Ter experiência na área é um facilitador, mas não é obrigatório. Gostar do ramo, por outro lado, é indispensável. E, para saber se realmente gosta ou não, é preciso conhecer a fundo, senão, há o risco de o sonho virar pesadelo, segundo a consultora Ana Vecchi.

“Sugiro que o candidato à franquia analise também setores correlatos. Ele pode ter muita paixão por uma área e apenas gostar de outra, mas é possível que ele encontre mais potencial de crescimento e marcas com mais estrutura e profissionalismo de gestão no que seria sua segunda opção”, diz ela.

4. Estou disposto a dedicar muito do meu tempo e a acompanhar a operação de perto?

É como diz o ditado: é o olho do dono que engorda o gado. Por isso, as empresas franqueadoras querem pessoas que estarão “com a barriga no balcão”, e não apenas investidores que colocarão uma equipe para trabalhar.

“Procurar uma marca porque gosta do produto não é suficiente. Uma coisa é ser consumidor, outra é fazer a gestão. Ter uma loja de shopping, por exemplo, tem um certo glamour, mas o trabalho é de domingo a domingo”, aponta o presidente da ABF-Rio.

5. Tenho clareza dos meus pontos fortes e fracos?

Fazer uma autoavaliação, considerando seus pontos fortes e fracos, é essencial. “Empresas de serviços, que dependem da venda ativa, exigem pessoas comunicativas. Dificilmente alguém tímido se dará bem neste tipo de negócio”, indica o advogado Luciano Minto, especializado em contratos de franquias.

Se a franquia precisa de funcionários, o franqueado deverá ter espírito de liderança. E se a equipe tiver baixa qualificação, como geralmente acontece no ramo de alimentação, por exemplo, o chefe não pode ser muito perfeccionista a ponto de exigir demais dos outros.

6. Gosto de trabalhar em rede?

Ser colaborativo é outro pré-requisito, já que os franqueados estão o tempo todo trocando experiências. Para Beto Filho, isso é muito positivo, pois ajuda a manter o empreendedor motivado.

7. Estou disposto a abrir meus resultados?

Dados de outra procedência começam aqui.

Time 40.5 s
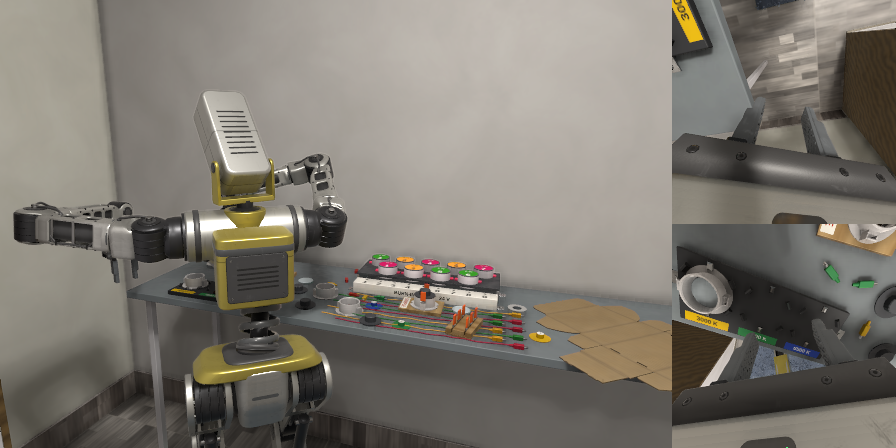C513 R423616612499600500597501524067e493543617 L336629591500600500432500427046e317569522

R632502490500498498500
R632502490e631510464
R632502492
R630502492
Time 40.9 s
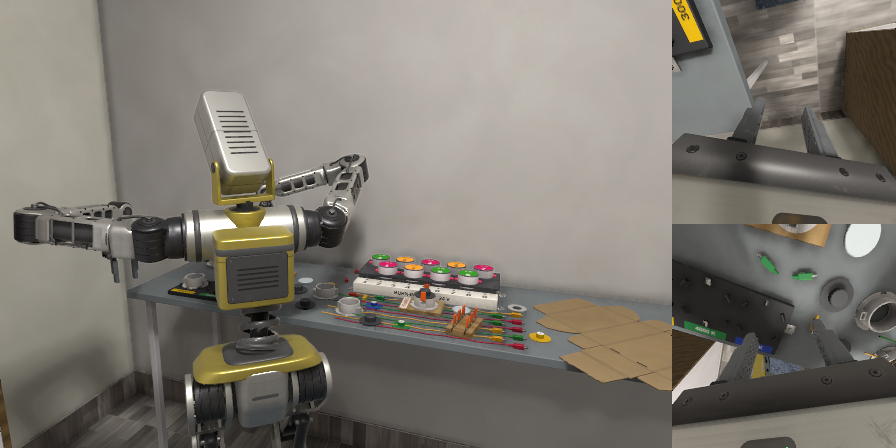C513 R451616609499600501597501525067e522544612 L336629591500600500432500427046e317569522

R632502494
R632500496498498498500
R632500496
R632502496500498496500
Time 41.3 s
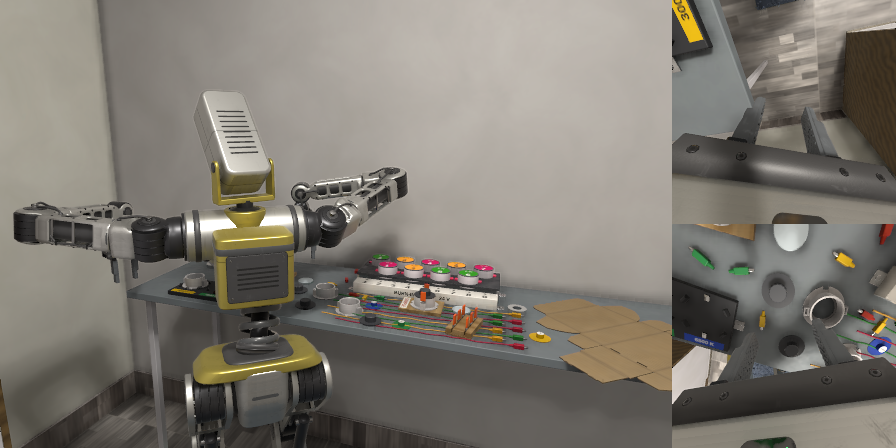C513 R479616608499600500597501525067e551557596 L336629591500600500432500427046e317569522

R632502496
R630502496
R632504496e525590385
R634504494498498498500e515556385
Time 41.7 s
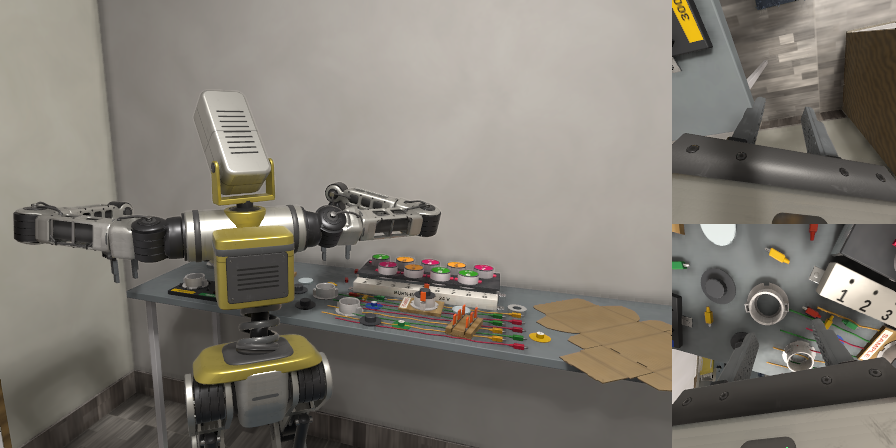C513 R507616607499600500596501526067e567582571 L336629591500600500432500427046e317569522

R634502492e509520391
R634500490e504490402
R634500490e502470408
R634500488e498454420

A lei do franchising exige transparência nos dados para a venda do modelo de negócio. Então, obrigatoriamente o franqueado terá que compartilhar informações sobre sua unidade.

Além disso, ele provavelmente será procurado por pessoas que estão pesquisando a marca antes de investir, e é importante que ele conte sua real experiência à frente da franquia.

8. Estou disposto a seguir os padrões estabelecidos pela franqueadora?

Pessoas com perfil muito independente e criativas demais podem não se adaptar ao modelo de negócio, segundo o advogado Luciano Minto.

“Franquias, por definição, são o estabelecimento de padrões. Se o franqueado violar as diretrizes do contrato, pode ser punido com multa, sanções e até a perda do ponto comercial”, alerta.

9. Estou disposto a aprender?

Ao comprar uma franquia, você está comprando o conhecimento de alguém que desenvolveu um negócio de sucesso. Avalie a experiência do franqueador e o suporte que ele oferece à rede. Esteja aberto a receber orientações para mudar a rota da administração da sua empresa, se necessário.

10. Tenho o desejo de crescer?

Ana Vecchi diz que, hoje em dia, as marcas valorizam muito o multifranqueado, que é a pessoa que tem várias unidades dentro de uma mesma rede. Assim, além da capacidade de investimento e de gestão, as empresas franqueadoras consideram o desejo de crescimento e o equilíbrio profissional e emocional do candidato para administrar mais de uma unidade ao mesmo tempo.